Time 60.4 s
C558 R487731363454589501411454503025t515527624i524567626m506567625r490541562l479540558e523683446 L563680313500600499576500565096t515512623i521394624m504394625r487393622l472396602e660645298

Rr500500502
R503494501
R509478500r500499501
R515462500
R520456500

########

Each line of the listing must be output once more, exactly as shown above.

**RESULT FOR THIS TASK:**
Time 60.4 s
C558 R487731363454589501411454503025t515527624i524567626m506567625r490541562l479540558e523683446 L563680313500600499576500565096t515512623i521394624m504394625r487393622l472396602e660645298

Rr500500502
R503494501
R509478500r500499501
R515462500
R520456500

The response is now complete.